Singla Nidhi, Chaudhary Preeti, Thakur Monika, Chander Jagdish
Associate Professor, Department of Microbiology, Government Medical College Hospital , Chandigarh, India .
Demonstrator, Department of Microbiology, Government Medical College Hospital , Chandigarh, India .
J Clin Diagn Res. 2016 Dec;10(12):DC12-DC14. doi: 10.7860/JCDR/2016/22482.9011. Epub 2016 Dec 1.
Dengue is an arboviral infection transmitted among humans by , the urban vector and as a maintenance vector in sub-urban and rural areas. The diagnosis is routinely established by detection of NS1 antigen and/or by IgM antibodies testing. Dengue infects 50-100 million cases per year worldwide with atleast half million serious cases needing hospitalization. Therefore, it is necessary to keep the surveillance ongoing to timely look out for changes occurring in disease pattern over a geographical area.
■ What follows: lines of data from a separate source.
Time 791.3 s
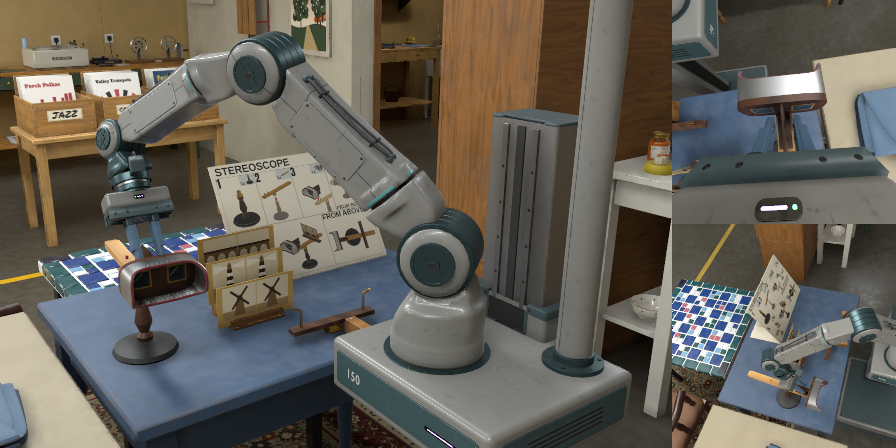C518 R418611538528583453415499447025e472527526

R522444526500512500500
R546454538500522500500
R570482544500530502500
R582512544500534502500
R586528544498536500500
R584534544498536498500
To study the epidemiological patterns of dengue virus infection in our region over a period of six years.
The present retrospective study was undertaken in the Department of Microbiology, Government Medical College Hospital, Chandigarh during time period January 2010 to December 2015 on 10,774 serum samples from patients clinically suspected to be suffering from dengue infection. Samples were selected as per World Health Organization (WHO) criteria. All the samples were processed for the presence of dengue IgM antibodies by μ anti-body-capture Enzyme Linked Immunosorbent Assay (ELISA), MAC ELISA and/or NS1Ag by ELISA as per the instructions of the manufacturer. The data was analysed from the data sheets available.
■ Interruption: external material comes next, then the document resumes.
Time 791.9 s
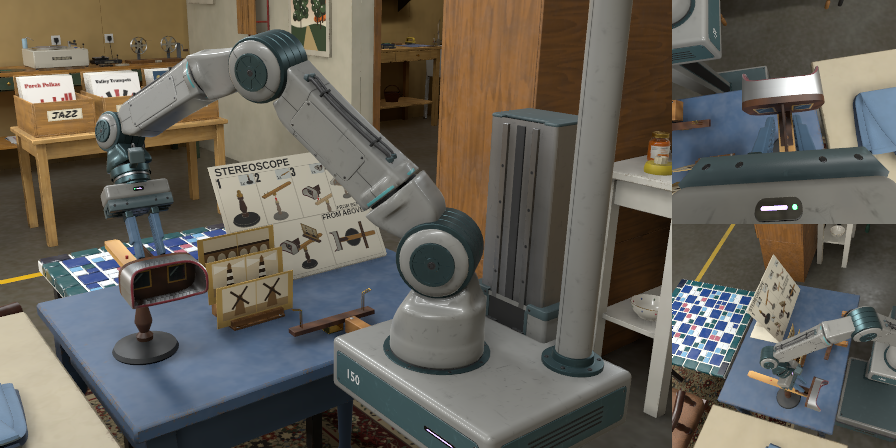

During the time period, a total of 10,774 samples were processed and 2,449 (22.7%) samples came out to be positive for dengue virus infection. Marked seasonal variation was noted with 0-2 cases presenting during month of January to July but positivity peaked in post monsoon season in October (>70%) and tapered till December every year. The adult age group (16-45 yrs) showed maximum positivity (83.5%) with males affected more than females.
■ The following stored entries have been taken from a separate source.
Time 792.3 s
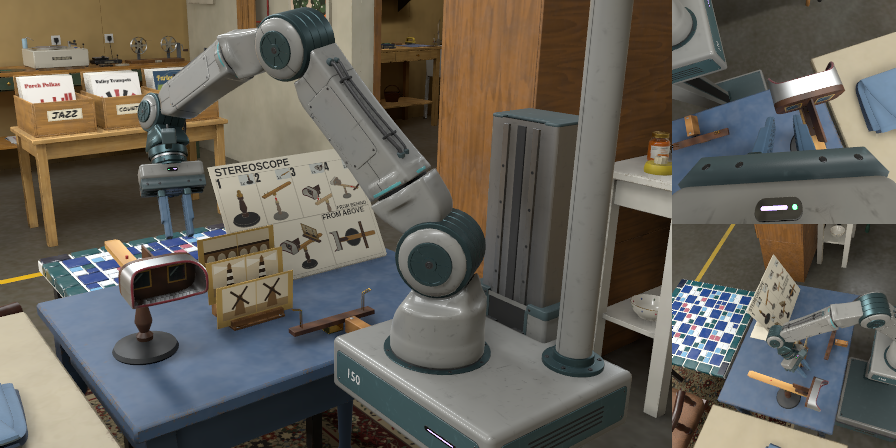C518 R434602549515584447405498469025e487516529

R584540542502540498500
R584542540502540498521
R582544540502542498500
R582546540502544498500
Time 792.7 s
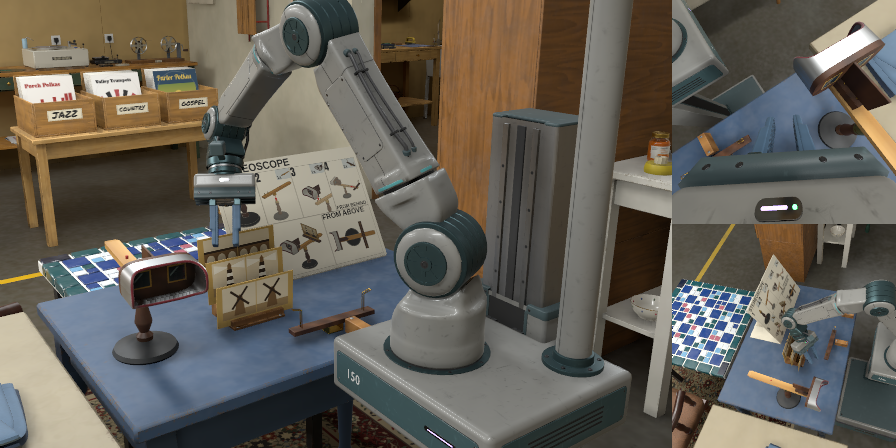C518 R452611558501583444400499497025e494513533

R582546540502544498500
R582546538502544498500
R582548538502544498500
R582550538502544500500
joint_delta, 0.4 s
The present study clearly shows that our region is endemic for the dengue virus infection and there is need to continuously monitor the transmission of the disease in the community, to plan effective measures, to control the spread of dengue virus infection timely.
登革热是一种虫媒病毒感染,通过城市传播媒介在人类中传播,在郊区和农村地区作为维持传播的媒介。诊断通常通过检测NS1抗原和/或进行IgM抗体检测来确定。全球每年有5000万至1亿例登革热感染病例,至少有50万例严重病例需要住院治疗。因此,有必要持续进行监测,以便及时发现某一地理区域内疾病模式的变化。
研究本地区六年来登革热病毒感染的流行病学模式。
本回顾性研究于2010年1月至2015年12月期间,在昌迪加尔政府医学院医院微生物科对10774份临床怀疑患有登革热感染患者的血清样本进行。样本按照世界卫生组织(WHO)标准选取。所有样本按照制造商的说明,通过μ抗体捕获酶联免疫吸附测定(ELISA)、MAC ELISA检测登革热IgM抗体和/或通过ELISA检测NS1抗原。数据从现有数据表中进行分析。
在此期间,共处理了10774份样本,其中2449份(22.7%)样本登革热病毒感染呈阳性。观察到明显的季节性变化,1月至7月每月报告0至2例病例,但阳性率在10月的季风后季节达到峰值(>70%),并逐年下降直至12月。成年人年龄组(16 - 45岁)阳性率最高(83.5%),男性受影响多于女性。
本研究清楚地表明,我们地区是登革热病毒感染的流行地区,需要持续监测社区中疾病的传播情况,制定有效措施,及时控制登革热病毒感染的传播。